The Subsea AI Body of Knowledge (SAIBOK) project, supported by the Net Zero Technology Centre (NZTC), is a collaboration between RGU’s School of Computing and the NSC alongside industry partners TotalEnergies, BP, Chevron, Intel and Xodus.
The SAIBOK project has leveraged AI and machine learning technologies to train algorithms to detect and interpret anomalies within a collection of subsea inspection images. Automation is the direction of travel for offshore surveys in the drive to reduce emissions.
The project could lead to the deployment of automated unmanned vehicles with real-time anomaly detection and interpretation capabilities driven by the SAIBOK algorithms.
Aggregating and anonymising datasets from multiple sources has created a broader training dataset for AI than what would otherwise have been possible within individual company silos.
The outcomes of this collaboration underscore the significance of data sharing, as it has the potential to greatly propel AI advancements in the energy industry and facilitate the digital transformation of current practices into more data-oriented and intelligent solutions.
Professor Eyad Elyan from RGU’s School of Computing and SAIBOK project lead said: “The performance of AI models is heavily reliant on the quality and diversity of available data.
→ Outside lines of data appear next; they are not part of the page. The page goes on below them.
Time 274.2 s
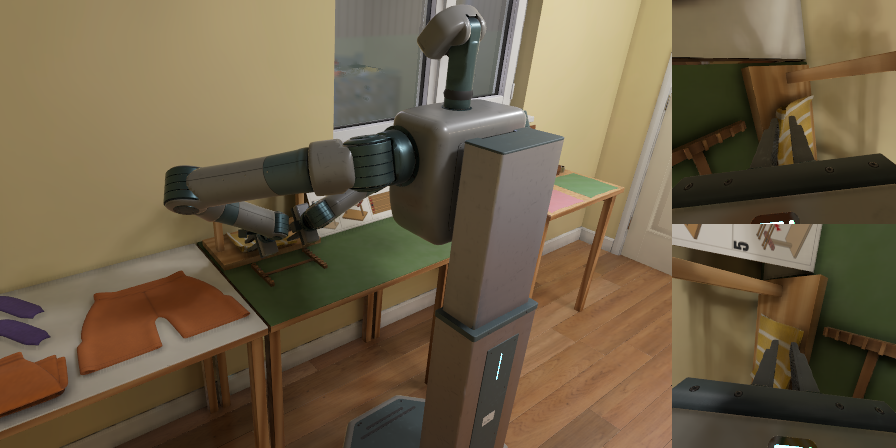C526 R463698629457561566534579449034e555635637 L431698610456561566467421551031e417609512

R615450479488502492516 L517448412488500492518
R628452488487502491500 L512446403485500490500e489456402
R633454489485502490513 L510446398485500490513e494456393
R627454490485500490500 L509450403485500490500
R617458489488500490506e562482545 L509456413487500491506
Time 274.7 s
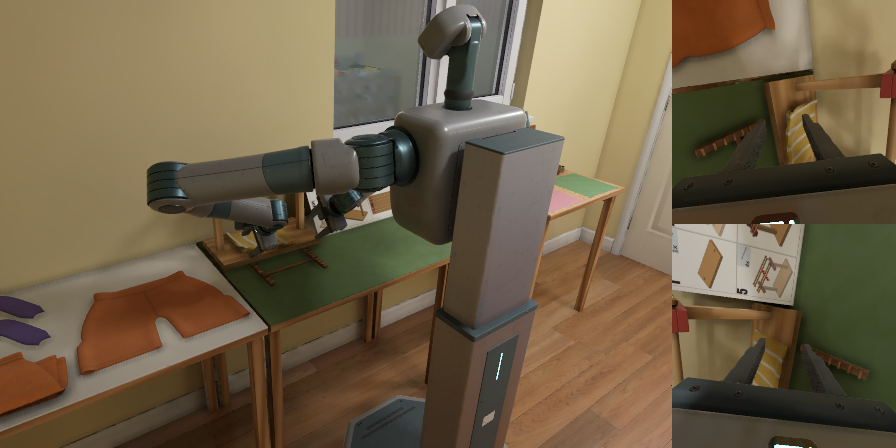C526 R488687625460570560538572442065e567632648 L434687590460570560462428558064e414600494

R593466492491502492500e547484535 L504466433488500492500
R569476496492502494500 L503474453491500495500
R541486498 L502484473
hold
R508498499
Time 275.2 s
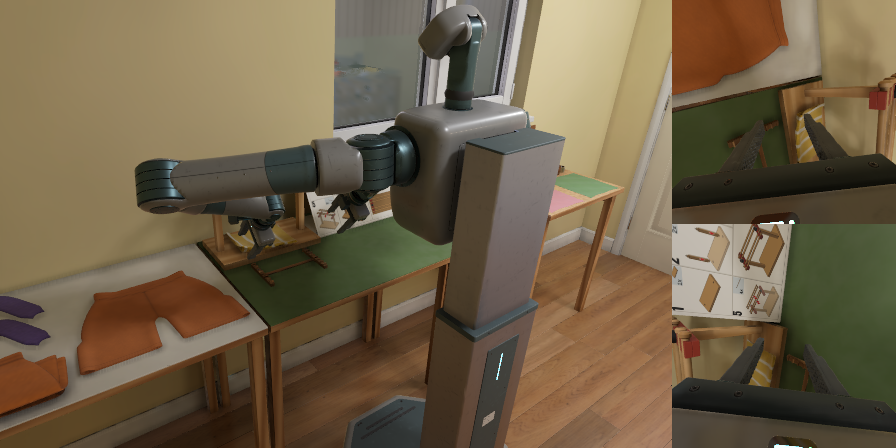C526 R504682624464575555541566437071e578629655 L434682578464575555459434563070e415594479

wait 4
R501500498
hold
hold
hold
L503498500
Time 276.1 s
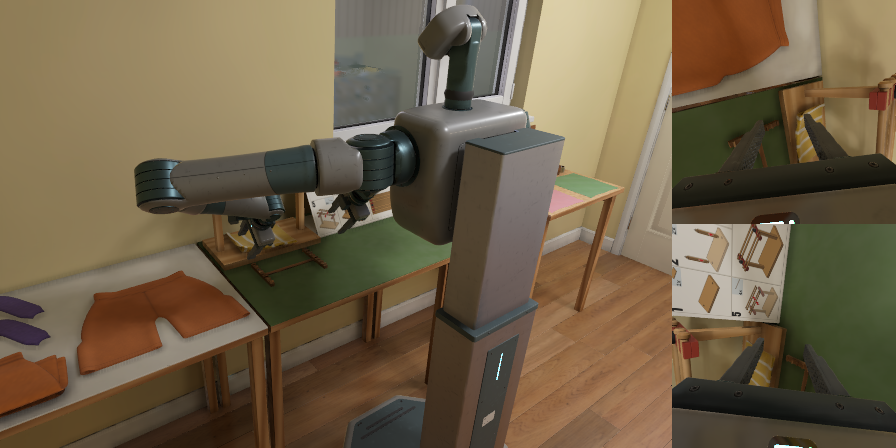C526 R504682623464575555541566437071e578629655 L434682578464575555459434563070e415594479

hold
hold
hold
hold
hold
Through the SAIBOK project, we have innovatively harnessed rich and diverse subsea data from different industry partners for asset inspections, resulting in intelligent anomaly detection methods.
“This endeavour has effectively showcased the immediate necessity for data-sharing within the energy industry, presenting a unique opportunity for companies to derive significant benefits from AI.”
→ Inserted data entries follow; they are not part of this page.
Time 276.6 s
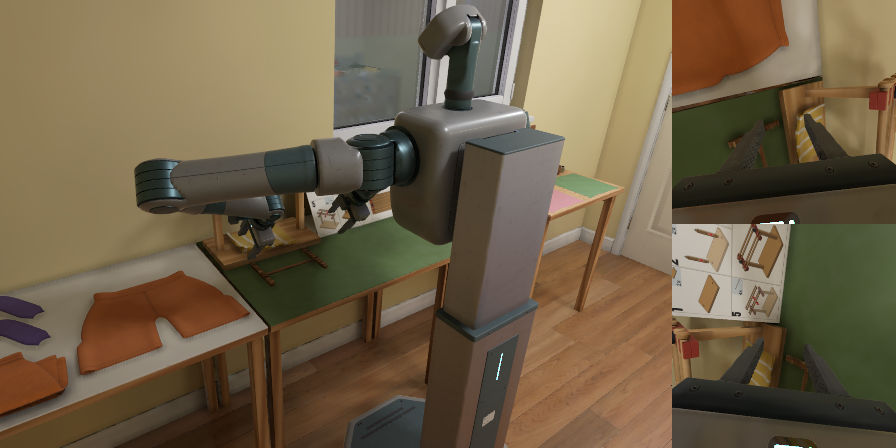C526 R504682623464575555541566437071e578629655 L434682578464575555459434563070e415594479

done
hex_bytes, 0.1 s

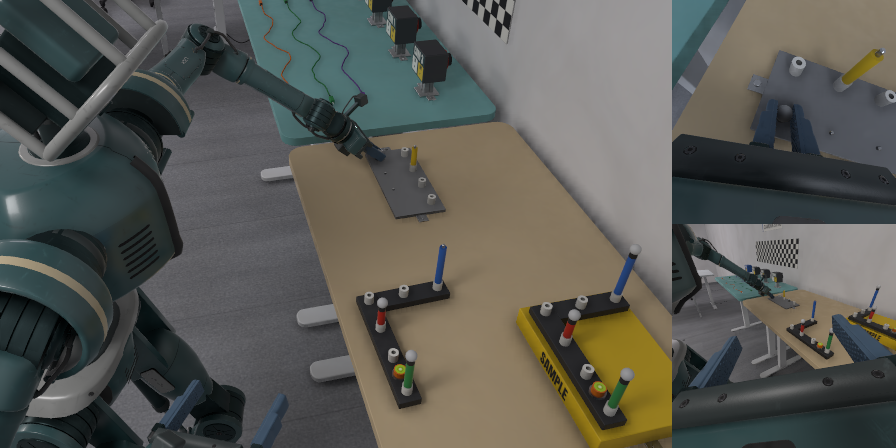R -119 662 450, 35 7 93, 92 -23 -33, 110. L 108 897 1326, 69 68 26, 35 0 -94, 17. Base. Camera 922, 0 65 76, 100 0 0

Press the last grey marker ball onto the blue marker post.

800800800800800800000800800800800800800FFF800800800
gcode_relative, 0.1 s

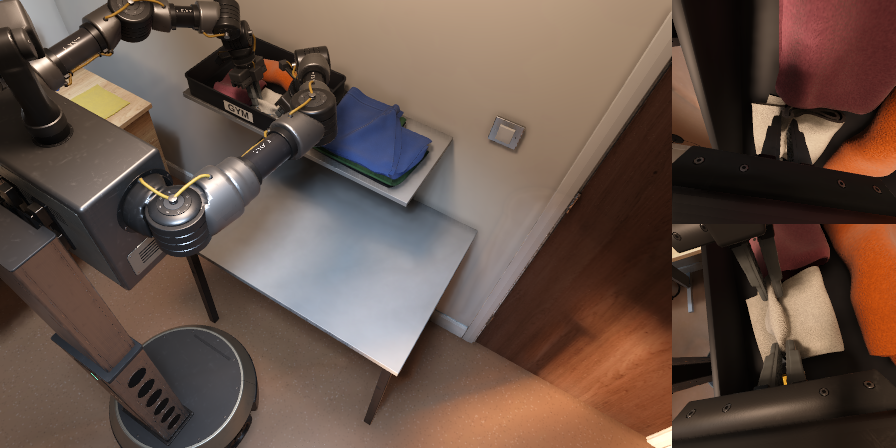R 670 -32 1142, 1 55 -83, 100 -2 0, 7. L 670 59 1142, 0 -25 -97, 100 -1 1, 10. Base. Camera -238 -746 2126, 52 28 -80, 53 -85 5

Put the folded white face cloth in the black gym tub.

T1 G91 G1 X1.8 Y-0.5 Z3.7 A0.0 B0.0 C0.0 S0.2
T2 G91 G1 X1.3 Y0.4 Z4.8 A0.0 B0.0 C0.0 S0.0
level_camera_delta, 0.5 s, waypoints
Professor John McCall, NSC Director said: “The SAIBOK project exemplifies what the NSC is trying to achieve with its focus on the Transparent Ocean research programme.
“We’re aiming to bring together industry datasets in a way that will accelerate our capability to understand subsea and marine activities, including supporting infrastructures and surrounding environments, using the full range of state-of-the-art platforms and sources for data acquisition, visualisation, analysis, interpretation and prediction.”
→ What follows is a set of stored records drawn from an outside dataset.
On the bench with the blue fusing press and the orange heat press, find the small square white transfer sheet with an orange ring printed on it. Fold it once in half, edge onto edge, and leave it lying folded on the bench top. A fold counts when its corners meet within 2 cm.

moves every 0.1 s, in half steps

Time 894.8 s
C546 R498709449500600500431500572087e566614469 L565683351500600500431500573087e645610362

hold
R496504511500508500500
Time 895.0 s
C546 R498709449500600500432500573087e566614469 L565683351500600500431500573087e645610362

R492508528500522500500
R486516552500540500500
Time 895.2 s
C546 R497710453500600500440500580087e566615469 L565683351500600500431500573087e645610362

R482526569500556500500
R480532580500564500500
Blair O’Connor, Digital & Data Architecture Project Manager at NZTC said: “Driven by industry from the start, the SAIBOK project is an exemplar in data sharing in the offshore energy sector. We have proved that it can be done. The machine learning advances made during this project resulting from access to a bigger, multi-sourced dataset have been inspiring.
“SAIBOK is realising value for the project contributors, and the hope is that the wider AI development community will also benefit upon public release of the anonymised repository curated for this project.”